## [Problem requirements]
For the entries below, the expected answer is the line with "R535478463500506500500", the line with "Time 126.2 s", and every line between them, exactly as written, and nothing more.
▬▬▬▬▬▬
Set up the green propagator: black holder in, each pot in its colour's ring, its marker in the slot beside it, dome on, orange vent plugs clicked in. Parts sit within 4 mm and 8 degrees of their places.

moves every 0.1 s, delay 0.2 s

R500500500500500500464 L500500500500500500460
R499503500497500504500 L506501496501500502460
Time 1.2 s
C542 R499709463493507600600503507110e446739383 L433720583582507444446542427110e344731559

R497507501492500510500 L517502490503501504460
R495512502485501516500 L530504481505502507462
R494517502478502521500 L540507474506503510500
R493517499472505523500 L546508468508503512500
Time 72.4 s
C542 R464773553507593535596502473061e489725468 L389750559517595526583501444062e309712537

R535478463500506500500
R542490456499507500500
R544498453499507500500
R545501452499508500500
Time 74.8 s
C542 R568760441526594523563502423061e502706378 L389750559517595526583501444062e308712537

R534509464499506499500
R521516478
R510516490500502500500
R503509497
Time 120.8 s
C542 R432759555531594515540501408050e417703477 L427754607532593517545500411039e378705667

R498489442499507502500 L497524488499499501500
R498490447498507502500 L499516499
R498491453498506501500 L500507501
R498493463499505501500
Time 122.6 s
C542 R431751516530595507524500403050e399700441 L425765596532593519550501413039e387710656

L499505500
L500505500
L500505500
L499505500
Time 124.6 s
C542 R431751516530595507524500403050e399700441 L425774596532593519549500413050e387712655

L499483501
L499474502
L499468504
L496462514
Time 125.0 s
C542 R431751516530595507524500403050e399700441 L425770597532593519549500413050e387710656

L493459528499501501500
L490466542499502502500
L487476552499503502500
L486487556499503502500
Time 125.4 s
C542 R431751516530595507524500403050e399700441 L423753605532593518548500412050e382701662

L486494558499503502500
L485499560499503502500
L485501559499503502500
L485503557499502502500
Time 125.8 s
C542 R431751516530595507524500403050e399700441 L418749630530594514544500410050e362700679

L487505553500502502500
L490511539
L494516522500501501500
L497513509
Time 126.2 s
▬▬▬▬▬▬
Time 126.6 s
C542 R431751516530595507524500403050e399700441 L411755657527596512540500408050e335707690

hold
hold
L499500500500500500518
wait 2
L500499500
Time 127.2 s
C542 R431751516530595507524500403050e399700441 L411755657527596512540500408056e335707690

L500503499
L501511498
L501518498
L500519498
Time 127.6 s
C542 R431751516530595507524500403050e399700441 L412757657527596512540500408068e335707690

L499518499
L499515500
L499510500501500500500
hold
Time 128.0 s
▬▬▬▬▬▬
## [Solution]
R535478463500506500500
R542490456499507500500
R544498453499507500500
R545501452499508500500
Time 74.8 s
C542 R568760441526594523563502423061e502706378 L389750559517595526583501444062e308712537

R534509464499506499500
R521516478
R510516490500502500500
R503509497
Time 120.8 s
C542 R432759555531594515540501408050e417703477 L427754607532593517545500411039e378705667

R498489442499507502500 L497524488499499501500
R498490447498507502500 L499516499
R498491453498506501500 L500507501
R498493463499505501500
Time 122.6 s
C542 R431751516530595507524500403050e399700441 L425765596532593519550501413039e387710656

L499505500
L500505500
L500505500
L499505500
Time 124.6 s
C542 R431751516530595507524500403050e399700441 L425774596532593519549500413050e387712655

L499483501
L499474502
L499468504
L496462514
Time 125.0 s
C542 R431751516530595507524500403050e399700441 L425770597532593519549500413050e387710656

L493459528499501501500
L490466542499502502500
L487476552499503502500
L486487556499503502500
Time 125.4 s
C542 R431751516530595507524500403050e399700441 L423753605532593518548500412050e382701662

L486494558499503502500
L485499560499503502500
L485501559499503502500
L485503557499502502500
Time 125.8 s
C542 R431751516530595507524500403050e399700441 L418749630530594514544500410050e362700679

L487505553500502502500
L490511539
L494516522500501501500
L497513509
Time 126.2 s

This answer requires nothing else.